In the second quarter, glass production capacity utilization remained persistently low, and national output declined year-on-year for two consecutive months. Since June, glass capacity utilization has shown some recovery, yet it still remains at a low level seen in recent years. In June, national flat-glass production continued to fall by 3%. It is expected that July will see a mild rebound in production, with capacity utilization likely to improve further and output showing month-on-month growth. However, the year-on-year increase in output levels will remain limited.
Since April, with the concentrated resumption of construction and real estate activities and amid a generally loose liquidity environment, property sales have begun to rebound rapidly, thereby driving cyclical demand for building materials. Glass consumption has followed suit, maintaining robust levels. Against the backdrop of both property sales and completions strengthening simultaneously, glass consumption in the second half of the year remains promising. Although short-term off-season effects have led to a slight decline in consumption, we expect that once this period ends, glass consumption will likely follow the broader trend of industrial products and continue to show month-on-month growth. Moreover, from the supply side, it remains difficult to see significant increases in supply during the third quarter. Driven jointly by the real estate and automotive sectors, glass consumption is poised to pick up again after the rainy season.
II. Outlook for Black Building Materials Prices in August
The meeting of the Political Bureau of the CPC Central Committee held on July 30 clearly stated: Fiscal policy should be more proactive and effective, with a focus on practical results; it should ensure sufficient funding for major projects and place great emphasis on quality and efficiency. Monetary policy should be more flexible and appropriate, with precise targeting; it should maintain reasonable growth in money supply and the overall scale of social financing, and promote a significant reduction in comprehensive financing costs. We believe that the power of counter-cyclical adjustments should be given due attention. Looking back at the period from 2009 to 2010—the era of high supply, high consumption, and soaring prices—and the period from 2015 to 2016—the era of high consumption and steadily rising inventories under an accommodative monetary policy—we can see that steel products will both benefit from the boost in domestic demand and the improvement in external demand brought about by an easing monetary environment.
In a scenario characterized by robust supply and demand for finished steel products, the focus should shift to the raw material side of the steel industry. Although iron ore supply and demand are showing marginal signs of weakening, the 10%–20% forward discount offered in the futures market remains worthy of attention. Price spreads among different iron-ore varieties have now reached historically extreme levels. As overseas consumption gradually improves, the premium for lump ore is also set to become a key factor in spot transactions in the second half of the year.
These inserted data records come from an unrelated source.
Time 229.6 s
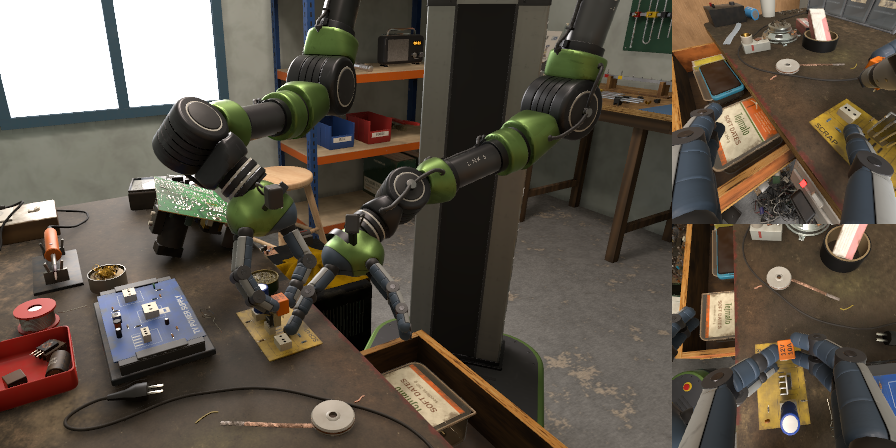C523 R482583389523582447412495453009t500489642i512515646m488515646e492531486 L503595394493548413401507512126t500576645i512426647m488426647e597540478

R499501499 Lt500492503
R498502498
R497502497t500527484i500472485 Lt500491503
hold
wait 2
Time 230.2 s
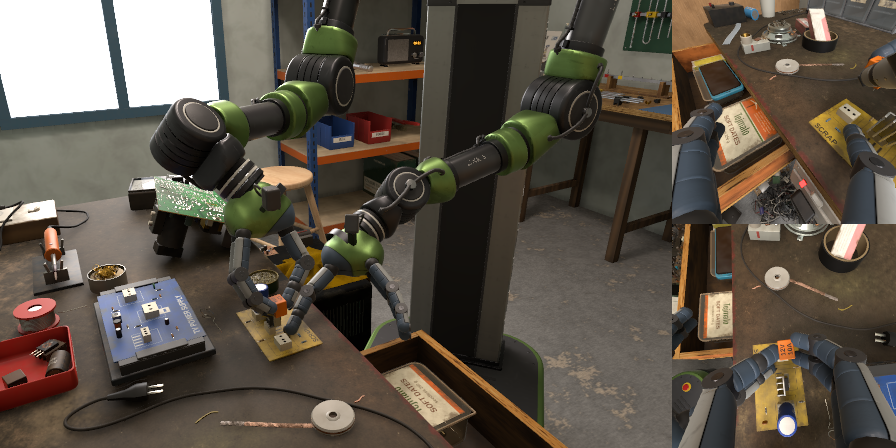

The tight balance in the coke market will persist, and once policy intervention leads to a contraction on the supply side, it will inevitably exacerbate the supply-demand imbalance and drive up prices.
To sum up, the prices of black building materials rose in the second quarter, but the market’s reaction was relatively moderate. First, the magnitude of price increases was limited; second, these price hikes were accompanied by frequent pullbacks. This suggests that black commodity prices in August will likely demonstrate strong upward resilience. From a strategic perspective, it is important to pay close attention to the iron ore 2101 contract, which currently exhibits a significant premium for distant-month contracts, as well as coking coal, whose supply-demand dynamics continue to improve. At the same time, we should also be mindful of risk factors such as weather conditions, deteriorating geopolitical relations, and the potential further decline in overseas demand amid the ongoing pandemic.